What do you mean? Like any application, perhaps there would be a "controlled" interface to create and update stuff.

By the way, Oracle built a filesystem on top of a relational database, called Oracle iFS. From the 9i datasheet, "Using familiar interfaces such as Windows, Web browsers, e-mail, and FTP, users see database-held documents and media as files and folders. Database access scales dramatically because more users gain faster access to their mission-critical information. In addition, you provide for valuable content to be secure and searchable from a central location."

I don't want to see the hard drive failure rates of systems running said ErosOs. While the features offered might be neat, the overhead must be a treat - serializing and deserializing all the essential as well as useless and transient memory contents that unless explicitly marked for saving are plain ignored on traditional systems. Also, each and every rarely used data object causing memory overhead due to references from other objects (possibly equally rarely used) - CPU vs. memory efficiency trying to keep that tidy anyone?

From PlanNine's experience, there was little or no problem with the disk IO. The reason for this should be obvious to anyone who's studied address spaces. If you make RAM just a cache for the hard disk, there is no serializing/deserializing involved.
The only problem PlanNine had with its scheme was when they restarted the system. This caused massive lags as the system retrieved a working set from CD and into the hard drive cache.
- KeyKos, on which ErosOs's OrthogonalPersistence support is based, had very fast start-up times. Perhaps PlanNine's implementation just needs more work. In general there's no reason why a system using OP should have start-up times any worse than a laptop coming out of hibernation.

Although a filesystem might have a role in creating a view of the structure of data on a storage device, it is also very strongly connected with the final physical representation of the data, which will end up being unidimensional.

The representation of data in virtual memory is also unidimensional. It is easy to represent any structure unidimensionally.

This mapping of filesystem to datastream should be as efficient as possible - bloating a system with features ignoring performance and overhead because "the hardware can take it" is by no means a professional approach. With this in mind, strict nested structures win over loosely linkable constructs anytime.

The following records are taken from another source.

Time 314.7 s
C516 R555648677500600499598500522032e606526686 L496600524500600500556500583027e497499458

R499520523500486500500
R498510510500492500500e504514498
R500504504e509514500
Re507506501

Implementations of OrthogonalPersistence do not ignore performance and overhead; their performance characteristics are different from filesystem-based designs, but as often more efficient than less.
In point of fact, orthogonal persistence isn't a "feature". It's a design principle which REDUCES the number of useless features (eg, "saving" and "retrieving") in the OS.

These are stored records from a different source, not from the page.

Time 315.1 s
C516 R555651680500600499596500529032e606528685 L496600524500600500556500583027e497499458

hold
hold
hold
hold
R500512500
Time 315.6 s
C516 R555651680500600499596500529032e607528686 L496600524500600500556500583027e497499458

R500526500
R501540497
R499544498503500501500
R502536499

There's no reason not to put a database-like layer on top of the data to organize it and ease up manipulation and organization of data independently of underlying structure - development via abstraction layers has saved many a coder many a headache. But these will inevitably be user-oriented features, and as such have no place in considerations of hardware tie designs.

Putting a database-like layer on top is an AbstractionInversion.
- I assume this is another way of saying that it is more hardware-intensive. So are GUI's, but they are common anyhow.
{I'd like to contradict both of you: (a) Putting the database layer 'on top' of the persistence features is not an AbstractionInversion. One shouldn't force the persistent storage to be subject to the DML. Any enterprise database will need persistence, but not all persistent systems need a database. Indeed, putting a database layer below persistence would be the AbstractionInversion. (b) In opposition to the earlier statement: the design for persistence must consider the "user-oriented features" it is intended to achieve with high performance. For the programmer, such features include GarbageCollection, support for "large" blocks for multi-media and massive B-tree indexes, support for parallelism and concurrency - atomic reads and writes or SoftwareTransactionalMemory, support for distribution and redundancy, and so on.}

Apparently, WindowsLonghorn will feature such a system.

What, like the object-oriented filesystem we were promised for MicrosoftCairo?

Yes, only it won't get into Longhorn after all. Wait for the next Windows.

It won't get into the next Windows, either. WindowsXP, Windows Vista, Windows 7... Windows has a great deal of inertia to deal with.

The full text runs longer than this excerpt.